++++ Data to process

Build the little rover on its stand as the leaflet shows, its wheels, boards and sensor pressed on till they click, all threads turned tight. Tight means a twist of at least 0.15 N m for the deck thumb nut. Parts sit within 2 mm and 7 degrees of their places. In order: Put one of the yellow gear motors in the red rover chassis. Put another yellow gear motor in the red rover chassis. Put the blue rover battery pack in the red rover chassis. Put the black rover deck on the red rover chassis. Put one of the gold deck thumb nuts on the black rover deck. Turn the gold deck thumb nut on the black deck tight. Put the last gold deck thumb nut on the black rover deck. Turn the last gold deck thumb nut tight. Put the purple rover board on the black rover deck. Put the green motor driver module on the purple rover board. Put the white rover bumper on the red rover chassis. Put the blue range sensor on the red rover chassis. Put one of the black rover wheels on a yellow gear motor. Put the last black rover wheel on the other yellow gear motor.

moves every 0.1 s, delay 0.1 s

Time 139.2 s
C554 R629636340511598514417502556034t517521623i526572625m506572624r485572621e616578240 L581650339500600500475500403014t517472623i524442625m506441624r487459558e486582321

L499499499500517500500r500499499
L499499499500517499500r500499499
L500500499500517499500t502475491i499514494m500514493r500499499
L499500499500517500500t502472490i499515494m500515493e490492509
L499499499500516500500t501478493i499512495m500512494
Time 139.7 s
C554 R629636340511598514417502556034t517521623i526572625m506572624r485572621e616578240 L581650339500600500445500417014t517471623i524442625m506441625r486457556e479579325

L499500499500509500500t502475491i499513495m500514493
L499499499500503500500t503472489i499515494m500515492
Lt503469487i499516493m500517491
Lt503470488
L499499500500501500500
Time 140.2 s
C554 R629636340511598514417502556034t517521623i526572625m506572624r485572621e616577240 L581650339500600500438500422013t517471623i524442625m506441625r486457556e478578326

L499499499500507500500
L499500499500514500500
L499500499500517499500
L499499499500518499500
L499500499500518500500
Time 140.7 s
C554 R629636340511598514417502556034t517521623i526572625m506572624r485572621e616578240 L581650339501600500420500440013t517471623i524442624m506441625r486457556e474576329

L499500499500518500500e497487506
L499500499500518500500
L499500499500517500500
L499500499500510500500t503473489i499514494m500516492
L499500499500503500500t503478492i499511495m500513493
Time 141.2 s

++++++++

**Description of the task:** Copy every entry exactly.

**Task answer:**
Build the little rover on its stand as the leaflet shows, its wheels, boards and sensor pressed on till they click, all threads turned tight. Tight means a twist of at least 0.15 N m for the deck thumb nut. Parts sit within 2 mm and 7 degrees of their places. In order: Put one of the yellow gear motors in the red rover chassis. Put another yellow gear motor in the red rover chassis. Put the blue rover battery pack in the red rover chassis. Put the black rover deck on the red rover chassis. Put one of the gold deck thumb nuts on the black rover deck. Turn the gold deck thumb nut on the black deck tight. Put the last gold deck thumb nut on the black rover deck. Turn the last gold deck thumb nut tight. Put the purple rover board on the black rover deck. Put the green motor driver module on the purple rover board. Put the white rover bumper on the red rover chassis. Put the blue range sensor on the red rover chassis. Put one of the black rover wheels on a yellow gear motor. Put the last black rover wheel on the other yellow gear motor.

moves every 0.1 s, delay 0.1 s

Time 139.2 s
C554 R629636340511598514417502556034t517521623i526572625m506572624r485572621e616578240 L581650339500600500475500403014t517472623i524442625m506441624r487459558e486582321

L499499499500517500500r500499499
L499499499500517499500r500499499
L500500499500517499500t502475491i499514494m500514493r500499499
L499500499500517500500t502472490i499515494m500515493e490492509
L499499499500516500500t501478493i499512495m500512494
Time 139.7 s
C554 R629636340511598514417502556034t517521623i526572625m506572624r485572621e616578240 L581650339500600500445500417014t517471623i524442625m506441625r486457556e479579325

L499500499500509500500t502475491i499513495m500514493
L499499499500503500500t503472489i499515494m500515492
Lt503469487i499516493m500517491
Lt503470488
L499499500500501500500
Time 140.2 s
C554 R629636340511598514417502556034t517521623i526572625m506572624r485572621e616577240 L581650339500600500438500422013t517471623i524442625m506441625r486457556e478578326

L499499499500507500500
L499500499500514500500
L499500499500517499500
L499499499500518499500
L499500499500518500500
Time 140.7 s
C554 R629636340511598514417502556034t517521623i526572625m506572624r485572621e616578240 L581650339501600500420500440013t517471623i524442624m506441625r486457556e474576329

L499500499500518500500e497487506
L499500499500518500500
L499500499500517500500
L499500499500510500500t503473489i499514494m500516492
L499500499500503500500t503478492i499511495m500513493
Time 141.2 s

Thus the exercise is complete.